1:癇癪女王の迷路庭園



「さ、あとは着替えだね」
 ダイヤモンド先輩がペンを振ると、集まっていた分身達が一斉に消えた。それに驚きつつも、エースが首を傾げる。
「『なんでもない日のパーティー』も含め、寮の行事は特別の指定がない限りは寮服で参加するのがルール!……入寮初日に説明してなかった?」
「……言ってたっけ」
「す、すいません!」
 後輩たちがとぼけたり謝ったりするのを、ダイヤモンド先輩は困った笑顔で見ている。
「ま、今更言った所でエースちゃんは寮にも入れないし、時間ないトコ手伝ってもらっちゃったから今日は特別ね」
 言うが早いか、ダイヤモンド先輩のペンが踊る。飛び出した光が二人に降り注ぎ、あっという間に服が変わった。
 モノトーンを基調とした服に、金色のボタンや縁取り、独特な形の襟にあしらった赤色がアクセントになっている。顔のマークの色に揃えているのか、ベストや靴の色、ワッペンのカードの柄など、よく見ると違う部分もあるのだけど、基本的なデザインは統一されていた。礼服に近い扱いのようだけど、ブローチやワッペンが華やかでパーティ向きの服のように思う。顔立ちも雰囲気も違う二人だけど、どちらにもよく似合っていた。
「ふたりともかっこいい!」
「そ、そうかな?ありがとう」
 二人とも照れくさそうにしている。制服姿を見慣れているから新鮮なのもあるだろうけど、本当に似合っていると思った。選ばれて入った寮、というのが納得できる。
「二人はこれで大丈夫。それから」
 いつの間にか寮服に着替えたダイヤモンド先輩が、ペンをグリムに向ける。グリムのリボンが、赤と黒を基調としたデザインのリボンに変わった。ボロボロじゃないし、柄も綺麗でオシャレ。ハーツラビュルの寮服とお揃いだ。
「にゃはは、新しいリボンだ!」
「良かったね、グリム。似合ってるよ」
 グリムはご機嫌でリボンを眺めている。今にも踊り出しそうなくらいだ。
 お礼を言わないと、と思ってダイヤモンド先輩を振り返れば、まだペンを構えている。
「……先輩?」
「ユウちゃん、まさか自分だけそのままで行くつもりじゃないよね?」
 イヤな予感がする。逃げた方がいいのでは、と思った瞬間に、ダイヤモンド先輩のペンから溢れた光がこっちに飛んできた。
「わぁぁぁぁぁ!!??」
 光で視界がふさがり、思わず顔を腕で覆う。
 何の衝撃も無く、おそるおそる目を開けると、服の袖が変わっていた。白い服の袖口に赤い生地の折り返し。ゆっくりと視線を身体に下ろせば、白いブラウスの上に変わった形の襟がついたジャケットを着ていると分かる。視界の奥、下半身が、広がったスカートで見えなかった。膝丈ぐらいの長さで、足を上げるとモノトーンのタイツと艶のあるパンプスが見える。
 顔を上げると、ダイヤモンド先輩が抱きついてきた。
「かわいいーっ!!!!もー最高傑作!ヴィルくんの言う通りじゃーん!」
「か、は、え、はぁ!?」
 頭が混乱してまともに働かない。助けを求めてエース達を見るも、デュースは顔を真っ赤にして固まってるし、エースは顔を覆ってこっちを見ていない。

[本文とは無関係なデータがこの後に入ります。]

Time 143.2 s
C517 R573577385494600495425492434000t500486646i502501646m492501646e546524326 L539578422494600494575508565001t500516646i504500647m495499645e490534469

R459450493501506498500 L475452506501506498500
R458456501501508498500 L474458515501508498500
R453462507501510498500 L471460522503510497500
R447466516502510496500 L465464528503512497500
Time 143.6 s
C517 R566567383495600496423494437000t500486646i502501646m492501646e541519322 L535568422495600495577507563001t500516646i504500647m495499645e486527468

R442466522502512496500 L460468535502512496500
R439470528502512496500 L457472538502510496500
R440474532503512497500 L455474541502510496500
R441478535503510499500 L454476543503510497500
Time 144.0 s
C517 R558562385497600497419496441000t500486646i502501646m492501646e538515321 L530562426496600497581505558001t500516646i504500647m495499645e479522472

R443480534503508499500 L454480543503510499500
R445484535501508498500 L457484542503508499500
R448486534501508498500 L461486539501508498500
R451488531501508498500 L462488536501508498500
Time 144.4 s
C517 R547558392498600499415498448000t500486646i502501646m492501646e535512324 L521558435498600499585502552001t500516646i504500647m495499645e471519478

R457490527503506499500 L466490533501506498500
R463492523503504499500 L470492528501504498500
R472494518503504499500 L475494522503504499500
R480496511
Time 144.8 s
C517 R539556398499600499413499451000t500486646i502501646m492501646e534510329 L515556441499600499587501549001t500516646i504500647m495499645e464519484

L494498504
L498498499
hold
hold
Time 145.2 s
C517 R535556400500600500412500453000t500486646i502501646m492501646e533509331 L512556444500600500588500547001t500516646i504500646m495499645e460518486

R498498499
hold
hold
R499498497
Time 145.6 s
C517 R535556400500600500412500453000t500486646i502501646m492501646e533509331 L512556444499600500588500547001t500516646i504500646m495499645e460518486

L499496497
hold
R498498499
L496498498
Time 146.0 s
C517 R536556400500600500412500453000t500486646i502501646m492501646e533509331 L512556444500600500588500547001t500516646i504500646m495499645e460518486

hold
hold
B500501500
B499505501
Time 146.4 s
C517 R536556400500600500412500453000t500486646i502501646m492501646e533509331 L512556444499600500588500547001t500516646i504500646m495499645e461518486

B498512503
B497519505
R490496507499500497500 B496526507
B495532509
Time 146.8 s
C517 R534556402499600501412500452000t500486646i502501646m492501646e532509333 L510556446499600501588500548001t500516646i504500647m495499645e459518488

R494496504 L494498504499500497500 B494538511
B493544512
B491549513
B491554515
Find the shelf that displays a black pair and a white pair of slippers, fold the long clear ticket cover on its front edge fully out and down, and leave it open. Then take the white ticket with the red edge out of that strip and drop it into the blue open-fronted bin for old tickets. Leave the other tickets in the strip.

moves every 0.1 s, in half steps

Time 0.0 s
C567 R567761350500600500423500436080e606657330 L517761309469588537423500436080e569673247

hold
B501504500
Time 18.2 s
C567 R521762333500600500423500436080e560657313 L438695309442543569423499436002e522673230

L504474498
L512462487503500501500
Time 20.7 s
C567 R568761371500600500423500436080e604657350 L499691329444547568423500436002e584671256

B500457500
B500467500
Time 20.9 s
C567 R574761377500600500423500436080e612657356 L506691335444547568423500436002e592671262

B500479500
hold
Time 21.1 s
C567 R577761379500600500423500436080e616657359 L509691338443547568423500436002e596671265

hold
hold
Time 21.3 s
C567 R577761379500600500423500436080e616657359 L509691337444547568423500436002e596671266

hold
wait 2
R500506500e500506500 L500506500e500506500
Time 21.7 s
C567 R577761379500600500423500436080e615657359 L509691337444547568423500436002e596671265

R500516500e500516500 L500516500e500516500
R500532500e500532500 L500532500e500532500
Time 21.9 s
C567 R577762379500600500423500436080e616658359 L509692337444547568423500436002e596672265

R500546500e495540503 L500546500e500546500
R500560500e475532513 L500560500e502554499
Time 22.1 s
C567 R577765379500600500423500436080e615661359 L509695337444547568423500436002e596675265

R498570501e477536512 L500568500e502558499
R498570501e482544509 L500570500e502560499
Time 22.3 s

 そうこうしている間に、ダイヤモンド先輩が身体を離す。
「ヴィルくんから聞いたよ!美人さんなのに顔を隠してて勿体ない、って言われたんだって?」
「え、いや、えっと……」
「オレも噂は聞いてたけど、ちゃんと顔を見てなかったから半信半疑だったんだよねー」
「……噂?」
「入学式で騒ぎを起こした『魔力の無い新入生』が、とんでもない美少女だったって噂!」
 思わずエースたちを振り返った。ようやく見慣れてきたらしいデュースはいつもの様子に戻ったが、エースは相変わらずこちらを見ない。
「そういえば、僕も昨日着替えを取りに行った時、同室の奴に訊かれたけど……ユウは男だってちゃんと否定しておいたぞ!」
「……本人の前で噂話するバカいないでしょ」
 デュースは元気に答えてくれたが、エースはばつが悪そうにしていた。
「他にもかわいい子がいたから、なんか混同してうやむやになっちゃった感じもあったんだよね。納得だよ、メガネかけたら別人に見えるなんてマジ反則!」
 魔法がある世界でそこまで言われるのはなんか釈然としないけど、それをうまく説明もできない。元の世界にいた時から驚かれる事ではあったし、メガネだけで大きく印象が変わる理由は、自分でもいまだによく分かってなかったりする。
「はい、じゃあおめかししたから写真撮ろうね。昨日みたいにグリちゃんで顔隠すの禁止で」
 と、言うが早いか先輩は肩を抱いてスマホを構えていた。困惑している間に撮影が終わっている。
「あ、全身も撮らせて。グリちゃんもおいで」
「オレ様もいいのか?」
「二人でセットのデザインだからね。頑張って考えてよかった~」
 ダイヤモンド先輩は満足そうだ。そこに悪意も下心も感じられない。心から『かわいい』と思って着せている。もちろんバカにする意図も感じられない。あまりにも嬉しそうなので文句を言えずにいる。
 ゴーストたちが僕を『プリンセス』って言ってくるのと同じだ。バカにする意図は一切なく、本気で思っているからそう呼んでいる。幾らなんでも大げさだからイヤだと言うけど、あまりに悪意がないのでたまに罪悪感を覚える事がある。
 ……仮に正面からイヤだと訴えても、なんやかんやと言われて言いくるめられる気がするけど。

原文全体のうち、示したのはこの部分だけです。